By then, Amanda was standing near the fireplace, staring at the photograph sitting on the mantel. Tuck and Clara, taken on their twenty-fifth anniversary.
He walked toward Amanda, stopping when he was beside her. “I remember the first time I saw that picture,” he offered. “I’d been here for about a month before Tuck let me inside the house, and I remember asking who she was. I didn’t even know he’d been married.”
She could feel the heat radiating from him and tried to ignore it. “How could you not know that?”
“Because I didn’t know him. Until I showed up at his place that night, I’d never talked to Tuck before.”
“Why did you come here, then?”
“I don’t know,” he said with a shake of his head. “And I don’t know why he let me stay.”
“Because he wanted you here.”
“Did he tell you that?”
“Not in so many words. But Clara hadn’t been gone that long when you came along, and I think you were just what he needed.”
“And here I used to think it was just because he was drinking that night. Most nights, for that matter.”
She searched her memory. “Tuck wasn’t a drinker, was he?”
He touched the photo in its plain wooden frame, as if still trying to comprehend a world without Tuck in it. “It was before you knew him. He had a liking for Jim Beam back then, and sometimes he’d stagger out to the garage still holding the half-empty bottle. He’d wipe his face with his bandanna and tell me that it would be better if I found someplace else to stay. He must have said that every night for the first six months I was sleeping out there. And I’d lie there all night, hoping that by the next morning he would have forgotten what he’d told me. And then, one day, he just stopped drinking, and he never said it again.” He turned toward her, his face only inches from hers. “He was a good man,” he said.
“I know,” she said. He was close enough that she could smell him; soap and musk, mingling together. Too close. “I miss him, too.”
She stepped away, reaching over to fiddle with one of the threadbare pillows on the sofa, creating distance again. Outside, the sun was dropping behind the trees, making the small room even darker. She heard Dawson clear his throat.
“Let’s get that drink. I’m sure that Tuck has some sweet tea in the refrigerator.”
“Tuck doesn’t drink sweet tea. He’s probably got some Pepsi, though.”
“Let’s check,” he said, making for the kitchen.
He moved with the grace of an athlete, and she shook her head slightly, trying to force away the thought. “Are you sure we should be doing this?”
“I’m pretty sure it’s exactly what Tuck wanted.”
Like the living room, the kitchen might have been stored in a time capsule, with appliances straight from a 1940s Sears, Roebuck catalog, a toaster the size of a microwave oven and a boxy refrigerator with a latch handle. The wooden countertop was black with water stains near the sink, and the white paint on the cabinets was chipping near the knobs. The flower-patterned curtains—obviously something Clara had hung—had turned a dingy grayish yellow, stained by the smoke from Tuck’s cigarettes. There was a small, barrel-top table with room for two, and a clump of paper napkins had been stuffed beneath it to keep it from wobbling. Dawson swung the latch on the refrigerator door, reached in, and pulled out a jug of tea. Amanda entered as he set the tea on the counter.
“How did you know that Tuck had sweet tea?” she asked.
“The same way I knew you had the keys,” he answered as he reached into the cupboard and pulled out a pair of jelly jars.

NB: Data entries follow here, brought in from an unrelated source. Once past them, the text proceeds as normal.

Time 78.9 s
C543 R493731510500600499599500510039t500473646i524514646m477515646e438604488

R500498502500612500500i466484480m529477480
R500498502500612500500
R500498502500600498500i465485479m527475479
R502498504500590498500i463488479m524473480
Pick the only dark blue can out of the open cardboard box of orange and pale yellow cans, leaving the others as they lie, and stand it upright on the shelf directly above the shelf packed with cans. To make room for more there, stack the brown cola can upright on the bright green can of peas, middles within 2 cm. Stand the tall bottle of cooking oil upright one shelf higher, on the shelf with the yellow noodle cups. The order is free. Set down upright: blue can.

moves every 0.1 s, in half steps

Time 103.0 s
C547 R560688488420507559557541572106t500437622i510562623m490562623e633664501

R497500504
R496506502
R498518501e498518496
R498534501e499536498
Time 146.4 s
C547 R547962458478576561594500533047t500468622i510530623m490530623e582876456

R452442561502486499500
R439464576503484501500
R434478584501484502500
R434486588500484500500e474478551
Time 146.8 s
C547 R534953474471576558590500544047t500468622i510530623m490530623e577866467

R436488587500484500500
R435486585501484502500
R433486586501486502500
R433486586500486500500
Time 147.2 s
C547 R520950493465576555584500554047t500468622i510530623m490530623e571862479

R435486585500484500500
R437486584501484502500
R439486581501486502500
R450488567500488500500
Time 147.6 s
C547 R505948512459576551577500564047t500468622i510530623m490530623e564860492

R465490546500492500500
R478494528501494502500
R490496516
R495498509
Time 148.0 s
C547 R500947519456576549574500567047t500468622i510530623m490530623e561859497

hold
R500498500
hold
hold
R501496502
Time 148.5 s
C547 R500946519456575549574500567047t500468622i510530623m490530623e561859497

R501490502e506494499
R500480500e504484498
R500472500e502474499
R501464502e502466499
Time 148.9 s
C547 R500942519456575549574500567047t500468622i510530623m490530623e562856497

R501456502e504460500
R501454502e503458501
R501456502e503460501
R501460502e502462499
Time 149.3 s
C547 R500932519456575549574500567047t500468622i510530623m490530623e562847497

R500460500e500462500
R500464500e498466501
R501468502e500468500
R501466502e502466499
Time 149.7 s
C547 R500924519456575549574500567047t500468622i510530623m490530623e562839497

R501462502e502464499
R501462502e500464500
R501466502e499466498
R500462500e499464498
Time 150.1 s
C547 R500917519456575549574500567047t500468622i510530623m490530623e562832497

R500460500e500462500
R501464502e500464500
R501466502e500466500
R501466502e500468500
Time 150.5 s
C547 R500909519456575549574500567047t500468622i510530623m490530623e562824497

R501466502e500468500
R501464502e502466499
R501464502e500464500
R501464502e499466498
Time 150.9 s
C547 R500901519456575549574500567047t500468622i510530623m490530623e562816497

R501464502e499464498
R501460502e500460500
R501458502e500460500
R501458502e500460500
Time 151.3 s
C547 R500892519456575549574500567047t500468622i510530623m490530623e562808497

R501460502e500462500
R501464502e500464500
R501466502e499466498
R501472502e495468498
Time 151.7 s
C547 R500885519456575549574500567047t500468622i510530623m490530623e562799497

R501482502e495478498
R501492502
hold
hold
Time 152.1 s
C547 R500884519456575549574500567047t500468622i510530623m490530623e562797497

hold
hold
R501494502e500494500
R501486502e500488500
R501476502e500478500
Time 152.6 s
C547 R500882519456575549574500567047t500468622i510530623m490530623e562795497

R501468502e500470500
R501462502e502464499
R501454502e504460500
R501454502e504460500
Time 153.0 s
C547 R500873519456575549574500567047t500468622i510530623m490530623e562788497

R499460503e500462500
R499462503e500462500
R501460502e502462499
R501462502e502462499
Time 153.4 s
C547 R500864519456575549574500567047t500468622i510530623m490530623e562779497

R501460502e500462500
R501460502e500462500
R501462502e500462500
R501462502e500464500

“What are you talking about?”
Dawson filled the jars. “Tuck knew we’d both end up here eventually, and he remembered that I like sweet tea. So he made sure he had some waiting in the refrigerator.”
Of course he did. Just as he’d done with the attorney. But before she could dwell on it, Dawson offered her the tea, bringing her back to the present. Their fingers brushed as she took it.
Dawson held up his tea. “To Tuck,” he said.
Amanda clinked her glass with his, and all of it—standing close to Dawson, the tug of the past, the way she’d felt when he’d held her, the two of them alone in the house—was almost more than she could handle. A little voice inside her whispered that she needed to be careful, that nothing good could come of this, and reminded her that she had a husband and children. But that only made things more confusing.
“So, twenty years, huh?” Dawson finally asked.
He was asking about her marriage, but in her distracted state it took her a moment to grasp. “Almost. How about you? Were you ever married?”